KOMPAS.com - Panduan penyelenggaraan pembelajaran tahun ajaran dan tahun akademik baru di masa pandemi Covid-19 dinilai belum menyentuh masalah kualitas belajar dari Pembelajaran Jarak Jauh (PJJ).
Hal itu diungkapkan oleh Ketua Umum Ikatan Guru Indonesia (IGI), Muhammad Ramli Ibrahim dalam keterangan tertulisnya.
"Panduan tersebut adalah sesuatu yang biasa saja dan tak menyentuh masalah utama yang dihadapi selama tiga bulan belajar dari rumah," kata Ramli.
Ramli menilai tak ada rencana tentang persiapan guru untuk menjalankan PJJ secara menyenangkan dan berkualitas.
Selain itu, tak ada langkah-langkah kongkrit Kementerian Pendidikan dan Kebudayaan (Kemendikbud) dan Kementerian Agama (Kemenag) dalam memberikan solusi terhadap minimnya kemampuan guru dalam menyelenggarakan PJJ.
"Kemendikbud memang yang telah mengeluarkan pedoman pembelajaran jarak jauh yang juga tak jelas secara teknis pelaksanaan di lapangan tapi penuh dengan teori yang sulit dipahami oleh guru," ujar Ramli.
Menurut Ramli, Kemendikbud dan Kemenag seharusnya lebih merinci panduan yang berisi solusi atas masalah yang terjadi selama tiga bulan PJJ.
Ia menyebutkan PJJ akan pasti dilakukan secara dominan ke depan.
"Apa yang akan dilakukan kemdikbud terhadap lebih dari 60 persen guru yang tak memiliki kemampuan penguasaan teknologi, apa yang akan dilakukan Kemendikbud terhadap lebih dari 15 persen Guru yang menyelenggarakan PJJ tapi membuat siswanya stress dan apa yang dilakukan Kemendikbud terhadap lebih dari 14 persen guru yang sudah mampu menjalankan PJJ dengan baik," ujar Ramli.
Menurutnya, tak ada guru yang mengerti tentang bagaimana aturan penyelenggaran PJJ, berapa waktu belajarnya dan bagaimana pengaturannya.
Meskipun demikian, Ramli mengapresiasi pemerintah tak memaksakan tatap muka.
"Tetapi tentu saja solusi lebih baik jauh lebih diharapkan," kata Ramli.

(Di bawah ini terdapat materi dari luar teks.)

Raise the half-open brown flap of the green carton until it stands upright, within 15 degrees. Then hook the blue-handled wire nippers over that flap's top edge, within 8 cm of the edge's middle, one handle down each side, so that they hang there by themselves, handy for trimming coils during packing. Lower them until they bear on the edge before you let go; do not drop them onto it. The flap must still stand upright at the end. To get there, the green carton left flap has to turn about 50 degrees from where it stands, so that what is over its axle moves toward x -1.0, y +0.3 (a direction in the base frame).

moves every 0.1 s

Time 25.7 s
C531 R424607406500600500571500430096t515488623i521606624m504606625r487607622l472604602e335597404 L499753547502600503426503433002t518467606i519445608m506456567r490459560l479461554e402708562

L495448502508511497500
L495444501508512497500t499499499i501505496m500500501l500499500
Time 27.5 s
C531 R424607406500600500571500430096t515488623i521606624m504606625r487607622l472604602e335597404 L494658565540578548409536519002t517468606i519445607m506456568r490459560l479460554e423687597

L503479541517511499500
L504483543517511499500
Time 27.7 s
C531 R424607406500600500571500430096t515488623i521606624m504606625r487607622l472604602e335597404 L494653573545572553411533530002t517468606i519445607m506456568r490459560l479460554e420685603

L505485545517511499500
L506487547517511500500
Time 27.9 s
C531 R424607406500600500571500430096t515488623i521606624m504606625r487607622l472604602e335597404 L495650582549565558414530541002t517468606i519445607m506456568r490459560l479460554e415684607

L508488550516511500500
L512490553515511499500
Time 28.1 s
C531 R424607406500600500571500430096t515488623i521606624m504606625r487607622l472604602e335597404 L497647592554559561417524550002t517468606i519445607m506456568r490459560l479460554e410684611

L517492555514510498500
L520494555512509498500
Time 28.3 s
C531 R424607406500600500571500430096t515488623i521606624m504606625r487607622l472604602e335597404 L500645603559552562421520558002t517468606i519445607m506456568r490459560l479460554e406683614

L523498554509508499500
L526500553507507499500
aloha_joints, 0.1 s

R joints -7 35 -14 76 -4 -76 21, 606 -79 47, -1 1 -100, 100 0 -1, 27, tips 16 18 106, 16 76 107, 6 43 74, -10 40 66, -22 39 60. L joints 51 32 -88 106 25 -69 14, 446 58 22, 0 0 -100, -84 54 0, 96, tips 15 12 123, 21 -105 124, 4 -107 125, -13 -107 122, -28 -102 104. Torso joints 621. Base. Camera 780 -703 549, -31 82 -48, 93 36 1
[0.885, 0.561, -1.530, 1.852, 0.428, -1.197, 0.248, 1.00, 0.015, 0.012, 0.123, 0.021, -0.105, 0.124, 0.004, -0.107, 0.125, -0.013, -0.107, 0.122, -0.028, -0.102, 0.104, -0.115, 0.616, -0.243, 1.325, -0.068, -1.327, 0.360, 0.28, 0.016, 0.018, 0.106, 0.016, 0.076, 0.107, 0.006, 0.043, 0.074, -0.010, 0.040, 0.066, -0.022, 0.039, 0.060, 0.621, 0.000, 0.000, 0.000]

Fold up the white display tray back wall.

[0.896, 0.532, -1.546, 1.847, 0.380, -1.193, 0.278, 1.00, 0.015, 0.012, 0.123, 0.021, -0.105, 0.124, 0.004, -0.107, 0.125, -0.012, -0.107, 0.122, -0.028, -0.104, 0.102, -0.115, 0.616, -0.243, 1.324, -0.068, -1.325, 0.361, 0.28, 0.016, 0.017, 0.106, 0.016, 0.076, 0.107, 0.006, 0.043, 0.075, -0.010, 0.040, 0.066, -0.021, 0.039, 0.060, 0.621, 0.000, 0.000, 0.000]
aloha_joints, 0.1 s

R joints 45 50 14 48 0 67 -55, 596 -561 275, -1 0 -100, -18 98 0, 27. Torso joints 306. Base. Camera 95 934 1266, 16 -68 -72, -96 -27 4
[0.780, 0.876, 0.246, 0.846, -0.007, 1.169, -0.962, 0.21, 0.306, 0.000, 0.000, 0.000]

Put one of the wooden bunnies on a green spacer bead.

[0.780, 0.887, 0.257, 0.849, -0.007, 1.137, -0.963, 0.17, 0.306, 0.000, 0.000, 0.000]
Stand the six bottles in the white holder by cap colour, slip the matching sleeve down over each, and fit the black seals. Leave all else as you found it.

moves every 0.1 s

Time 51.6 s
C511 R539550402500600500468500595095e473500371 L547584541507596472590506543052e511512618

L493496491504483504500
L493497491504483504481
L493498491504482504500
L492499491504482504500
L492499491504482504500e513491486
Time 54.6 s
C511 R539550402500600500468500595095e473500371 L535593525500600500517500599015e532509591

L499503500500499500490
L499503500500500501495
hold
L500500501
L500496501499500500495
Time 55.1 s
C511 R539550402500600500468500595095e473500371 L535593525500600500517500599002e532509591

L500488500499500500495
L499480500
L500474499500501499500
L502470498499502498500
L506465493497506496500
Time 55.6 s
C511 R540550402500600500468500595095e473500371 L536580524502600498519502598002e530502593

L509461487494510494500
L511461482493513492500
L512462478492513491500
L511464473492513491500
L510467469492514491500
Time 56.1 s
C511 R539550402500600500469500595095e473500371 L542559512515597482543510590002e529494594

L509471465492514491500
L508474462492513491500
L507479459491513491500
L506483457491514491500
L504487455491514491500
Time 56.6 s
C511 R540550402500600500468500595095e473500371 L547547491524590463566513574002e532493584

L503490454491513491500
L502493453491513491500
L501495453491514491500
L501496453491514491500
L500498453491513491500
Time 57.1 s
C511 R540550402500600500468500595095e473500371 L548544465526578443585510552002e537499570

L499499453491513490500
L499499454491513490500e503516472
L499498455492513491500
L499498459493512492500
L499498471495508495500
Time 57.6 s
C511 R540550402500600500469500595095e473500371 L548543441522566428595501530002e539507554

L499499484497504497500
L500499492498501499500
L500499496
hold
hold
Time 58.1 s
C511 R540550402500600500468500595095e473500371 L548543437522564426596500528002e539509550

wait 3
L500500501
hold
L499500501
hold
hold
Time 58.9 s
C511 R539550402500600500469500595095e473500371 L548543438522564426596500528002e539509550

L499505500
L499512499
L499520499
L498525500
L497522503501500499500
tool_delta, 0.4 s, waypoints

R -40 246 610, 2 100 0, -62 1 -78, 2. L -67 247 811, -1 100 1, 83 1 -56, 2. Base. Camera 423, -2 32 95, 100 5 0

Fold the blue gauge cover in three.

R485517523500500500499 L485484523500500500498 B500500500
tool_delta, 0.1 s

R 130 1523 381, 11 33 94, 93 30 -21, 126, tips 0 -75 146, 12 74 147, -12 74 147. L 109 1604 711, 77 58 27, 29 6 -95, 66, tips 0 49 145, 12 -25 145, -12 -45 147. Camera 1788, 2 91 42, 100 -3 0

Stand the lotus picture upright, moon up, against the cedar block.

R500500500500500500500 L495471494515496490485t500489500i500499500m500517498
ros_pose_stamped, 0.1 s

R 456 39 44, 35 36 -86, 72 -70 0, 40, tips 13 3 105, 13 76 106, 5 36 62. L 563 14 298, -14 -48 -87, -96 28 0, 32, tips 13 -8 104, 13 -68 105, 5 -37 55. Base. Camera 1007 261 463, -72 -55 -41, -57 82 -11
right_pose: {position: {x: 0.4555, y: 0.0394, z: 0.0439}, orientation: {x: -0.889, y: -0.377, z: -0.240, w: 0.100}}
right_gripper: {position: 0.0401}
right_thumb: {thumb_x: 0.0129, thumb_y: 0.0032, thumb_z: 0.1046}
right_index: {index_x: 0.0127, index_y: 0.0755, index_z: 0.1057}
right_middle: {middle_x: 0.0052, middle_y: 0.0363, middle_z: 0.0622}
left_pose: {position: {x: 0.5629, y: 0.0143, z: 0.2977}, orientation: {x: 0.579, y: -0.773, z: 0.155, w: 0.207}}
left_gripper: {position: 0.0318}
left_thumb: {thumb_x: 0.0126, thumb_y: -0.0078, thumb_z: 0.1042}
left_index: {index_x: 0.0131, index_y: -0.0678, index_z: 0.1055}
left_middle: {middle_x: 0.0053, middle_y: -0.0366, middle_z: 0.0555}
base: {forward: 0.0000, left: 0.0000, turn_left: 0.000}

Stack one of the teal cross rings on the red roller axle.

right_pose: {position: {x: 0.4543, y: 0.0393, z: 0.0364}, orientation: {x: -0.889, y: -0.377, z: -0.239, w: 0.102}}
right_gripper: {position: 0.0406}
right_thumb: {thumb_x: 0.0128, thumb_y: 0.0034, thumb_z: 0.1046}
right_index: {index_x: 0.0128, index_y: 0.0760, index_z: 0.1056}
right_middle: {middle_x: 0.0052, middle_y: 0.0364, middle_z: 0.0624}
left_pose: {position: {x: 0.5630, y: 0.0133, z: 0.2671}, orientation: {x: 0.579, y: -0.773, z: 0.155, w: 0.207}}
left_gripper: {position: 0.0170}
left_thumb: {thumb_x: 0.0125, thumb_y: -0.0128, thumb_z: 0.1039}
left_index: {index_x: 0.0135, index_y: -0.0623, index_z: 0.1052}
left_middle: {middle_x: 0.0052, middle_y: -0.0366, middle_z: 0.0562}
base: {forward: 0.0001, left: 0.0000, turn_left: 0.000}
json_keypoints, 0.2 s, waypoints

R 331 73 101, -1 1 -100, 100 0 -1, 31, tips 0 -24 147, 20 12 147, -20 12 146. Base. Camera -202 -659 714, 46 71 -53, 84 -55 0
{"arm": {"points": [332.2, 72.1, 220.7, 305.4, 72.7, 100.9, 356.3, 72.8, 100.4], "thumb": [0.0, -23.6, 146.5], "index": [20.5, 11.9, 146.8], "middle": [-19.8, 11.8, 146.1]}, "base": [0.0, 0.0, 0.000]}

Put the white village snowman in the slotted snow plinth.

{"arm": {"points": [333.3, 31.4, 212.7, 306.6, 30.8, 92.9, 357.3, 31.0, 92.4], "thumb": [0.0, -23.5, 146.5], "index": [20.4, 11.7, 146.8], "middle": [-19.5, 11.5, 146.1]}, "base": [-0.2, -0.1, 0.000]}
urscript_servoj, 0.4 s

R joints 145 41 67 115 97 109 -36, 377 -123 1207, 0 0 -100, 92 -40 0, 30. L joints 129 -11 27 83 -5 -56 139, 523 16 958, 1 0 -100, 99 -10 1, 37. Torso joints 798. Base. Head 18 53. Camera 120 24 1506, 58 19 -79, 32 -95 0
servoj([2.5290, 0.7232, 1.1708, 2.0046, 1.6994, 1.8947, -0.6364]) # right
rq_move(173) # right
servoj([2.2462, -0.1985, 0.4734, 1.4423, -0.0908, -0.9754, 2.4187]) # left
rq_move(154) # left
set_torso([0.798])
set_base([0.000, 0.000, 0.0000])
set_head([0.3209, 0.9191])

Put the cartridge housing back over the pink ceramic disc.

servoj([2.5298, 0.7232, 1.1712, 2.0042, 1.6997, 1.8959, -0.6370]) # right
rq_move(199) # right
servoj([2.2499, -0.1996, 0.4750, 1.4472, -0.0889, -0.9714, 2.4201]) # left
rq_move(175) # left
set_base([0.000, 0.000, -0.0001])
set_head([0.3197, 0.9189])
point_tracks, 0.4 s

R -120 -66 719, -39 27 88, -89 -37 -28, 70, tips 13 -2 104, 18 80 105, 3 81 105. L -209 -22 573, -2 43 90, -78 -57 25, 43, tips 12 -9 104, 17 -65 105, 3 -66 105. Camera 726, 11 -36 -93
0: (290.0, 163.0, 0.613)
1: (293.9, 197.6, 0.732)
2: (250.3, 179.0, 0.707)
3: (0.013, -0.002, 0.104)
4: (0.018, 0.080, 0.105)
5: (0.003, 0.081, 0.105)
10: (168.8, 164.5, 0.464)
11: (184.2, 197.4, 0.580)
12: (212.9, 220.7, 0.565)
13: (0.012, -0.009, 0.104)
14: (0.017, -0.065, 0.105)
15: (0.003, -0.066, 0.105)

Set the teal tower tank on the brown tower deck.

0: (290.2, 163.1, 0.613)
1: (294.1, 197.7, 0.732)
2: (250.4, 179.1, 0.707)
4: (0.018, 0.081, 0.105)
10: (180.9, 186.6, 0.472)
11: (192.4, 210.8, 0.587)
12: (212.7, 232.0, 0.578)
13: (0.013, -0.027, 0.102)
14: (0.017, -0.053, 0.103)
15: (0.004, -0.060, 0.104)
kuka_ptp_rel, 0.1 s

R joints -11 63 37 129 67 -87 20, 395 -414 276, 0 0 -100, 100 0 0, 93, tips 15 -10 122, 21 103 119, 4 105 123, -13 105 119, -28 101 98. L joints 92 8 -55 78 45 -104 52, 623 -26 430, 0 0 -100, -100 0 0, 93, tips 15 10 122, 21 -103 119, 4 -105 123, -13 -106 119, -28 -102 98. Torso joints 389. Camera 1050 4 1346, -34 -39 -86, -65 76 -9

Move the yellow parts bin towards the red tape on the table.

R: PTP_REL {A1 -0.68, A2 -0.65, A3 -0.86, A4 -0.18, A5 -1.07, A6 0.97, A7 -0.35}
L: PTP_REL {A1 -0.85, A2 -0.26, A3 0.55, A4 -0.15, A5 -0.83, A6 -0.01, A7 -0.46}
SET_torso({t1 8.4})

Wakil Sekretaris Jenderal Federasi Serikat Guru Indonesia (Wasekjen FSGI), Satriwan Salim menilai metode PJJ Metode baru ini mengubah pola interkasi antara guru dan siswa termasuk orang tua.
Kebergantungan kepada gawai, laptop, jaringan internet plus kuota, dan listrik menjadi ciri khas metode PJJ.
Di sisi lain terjadi bias pelayanan pendidikan, yang mengorbankan para siswa yang tidak mampu Karena kesulitan dalam mengakses gawai, laptop, jaringan internet plus kuota, dan listrik.
"Sehingga PJJ lebih terlihat berpihak pada siswa dari keluarga mampu," ujar Satriwan dalam keterangan tertulisnya.
Menurutnya, perpanjangan PJJ harus diikuti dengan perbaikan kualitas dan layanan untuk siswa dan guru, terkhusus di daerah PJJ luring.
Ia meminta pemerintah untuk membuka jaringan dan menggratiskan internet untuk siswa dan guru khusus di daerah tak ada internet.
"Pemda rangkul/MOU dengan radio-radio komunitas/tv lokal, berikan insentif guru kunjung terkhusus untuk guru honorer, alokasikan Dana Desa untuk membantu PJJ luring bagi siswa/guru; alokasi khusus dana daerah untuk siswa/guru dan sekolah swasta menengah ke bawah yang terancam tutup," lanjutnya.
Sementara untuk PJJ daring, FSGI meminta adanya pendampingan, pelatihan untuk guru-guru agar PJJ berkualitas misalnya dalam penggunaan aplikasi media pembelajaran,
Senin (15/5/2020) lalu Menteri Pendidikan dan Kebudayaan (Mendikbud) , Nadiem Makarim mengumumkan Panduan Penyelenggaraan Pembelajaran Pada Tahun Ajaran dan Tahun Akademik Baru di Masa Pandemi COVID-19.
Panduan tersebut merupakan keputusan bersama empat Menteri yaitu Mendikbud, Menteri Agama, Menteri Dalam Negeri, dan Menteri Koordinator Pembangunan Manusia dan Kebudayaan.